The 1860 Census shows 26 percent of all Northerners but only 10 percent of Southerners live in towns or cities.[38] The census also shows that 80 percent of the Southern workforce but only 40 percent of the Northern workforce works in agriculture.[220]

Southern opposition kills the Pacific Railway Bill of 1860. President Buchanan vetoes a homestead act.[221]

February 27: Lincoln gives his Cooper Union speech against the spread of slavery.[222]

Also in February, U.S. Senator Jefferson Davis of Mississippi presents a resolution stating the Southern position on slavery, including adoption of a Federal slave code for the territories.[189][223]

Knights of the Golden Circle reach maximum popularity and plan to invade Mexico to expand slave territory.[144]

April 23 – May 3: The Democratic Party convention begins in Charleston, South Carolina. Southern radicals, or "fire-eaters", oppose front runner Stephen A. Douglas's bid for the party's Presidential nomination.

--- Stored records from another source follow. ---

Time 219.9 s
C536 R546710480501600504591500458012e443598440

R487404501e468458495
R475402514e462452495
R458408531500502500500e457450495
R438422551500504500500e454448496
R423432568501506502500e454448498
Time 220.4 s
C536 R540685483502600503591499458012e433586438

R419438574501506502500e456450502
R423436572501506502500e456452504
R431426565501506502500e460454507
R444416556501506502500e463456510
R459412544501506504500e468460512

The Democrats begin splitting North and South as many Southern delegates walk out.[223] Douglas can not secure the two-thirds of the vote needed for the nomination. After 57 ballots, the convention adjourns to meet in Baltimore six weeks later.[189][223][224]

May 9: Former Whigs from the border states form the Constitutional Union Party and nominate former U.S. Senator John C. Bell of Tennessee for President and Edward Everett of Massachusetts for Vice President on a one-issue platform of national unity.[189][225]

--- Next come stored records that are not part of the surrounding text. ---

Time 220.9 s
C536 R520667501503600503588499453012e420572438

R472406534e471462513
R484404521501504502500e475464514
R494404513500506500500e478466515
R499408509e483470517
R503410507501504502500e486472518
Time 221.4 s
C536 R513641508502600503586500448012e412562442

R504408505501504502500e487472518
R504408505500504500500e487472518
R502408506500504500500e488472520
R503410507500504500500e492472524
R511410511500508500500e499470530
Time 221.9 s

William H. Seward of New York, Salmon P. Chase of Ohio, and Simon Cameron of Pennsylvania are leading contenders for the Republican presidential nomination, along with more moderate Abraham Lincoln of Illinois, when the Republican convention convenes in Chicago on May 16. Lincoln supporters from Illinois skillfully gain commitments for Lincoln. On May 18, Lincoln wins the Republican Party nomination for President.[223] The Republicans adopt a concrete, precise, and moderately worded platform which includes the exclusion of slavery from the territories but the affirmation of the right of states to order and control their own "domestic institutions".[189][223][226]

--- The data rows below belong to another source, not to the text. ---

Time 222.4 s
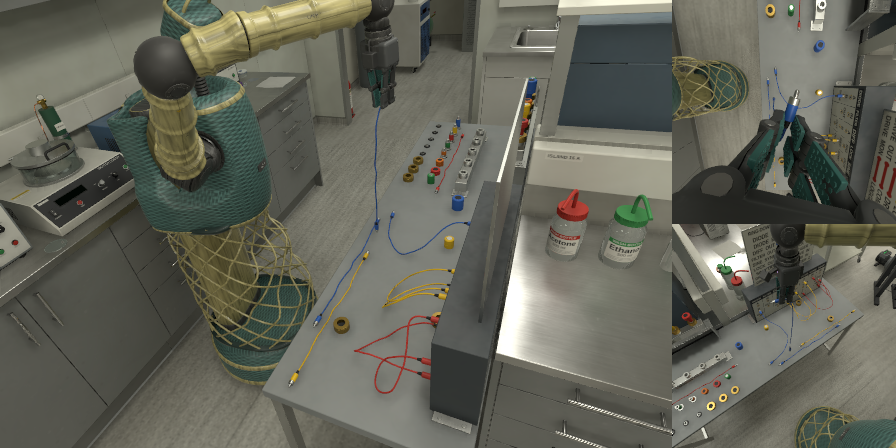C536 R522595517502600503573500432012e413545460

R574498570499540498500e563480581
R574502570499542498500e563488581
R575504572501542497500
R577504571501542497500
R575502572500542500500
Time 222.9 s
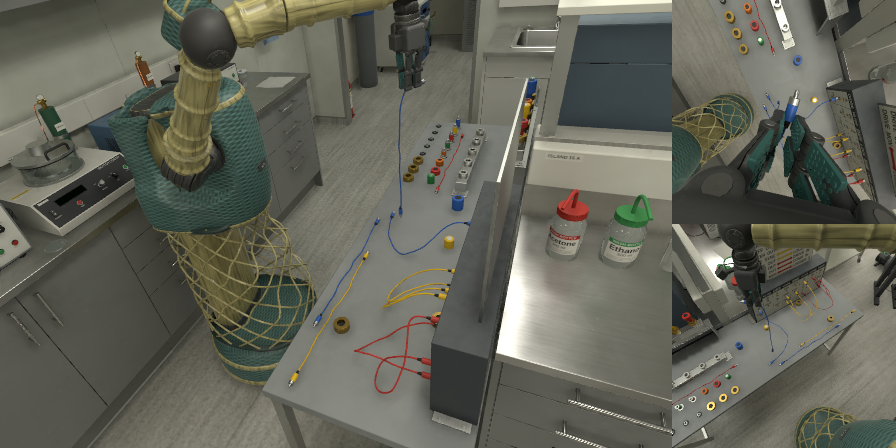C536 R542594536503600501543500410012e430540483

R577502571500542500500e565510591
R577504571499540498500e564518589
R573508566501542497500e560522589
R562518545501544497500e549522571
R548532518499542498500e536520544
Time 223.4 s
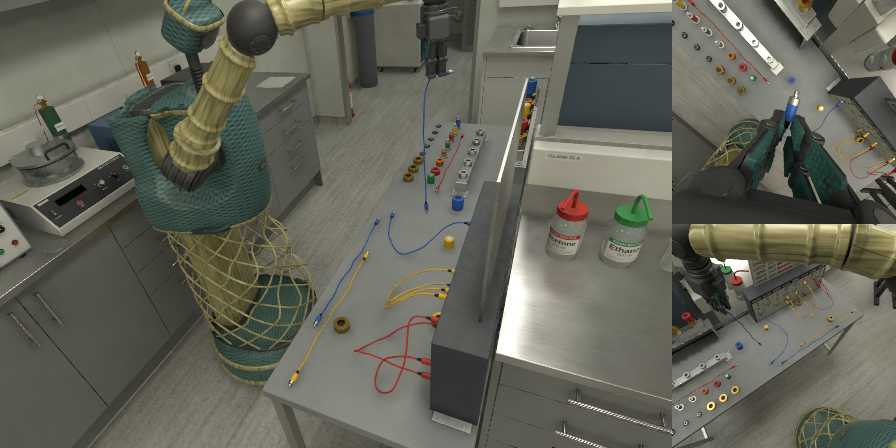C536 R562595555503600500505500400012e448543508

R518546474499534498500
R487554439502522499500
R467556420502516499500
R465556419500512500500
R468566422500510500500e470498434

June 18: The main group of Democrats meeting in Baltimore, bolstered by some new Douglas Democrat delegates from Southern states who were seated to the exclusion of the Southern delegates from the previous session of the convention, nominate Douglas for President.[222][223]

June 28: Southern Democrats nominate Vice President John C. Breckinridge of Kentucky for President. Their platform endorses a national slave code.[222][227]

Honduran militia stop another filibuster effort by William Walker. They capture and execute him before a firing squad on September 12, 1860.[228]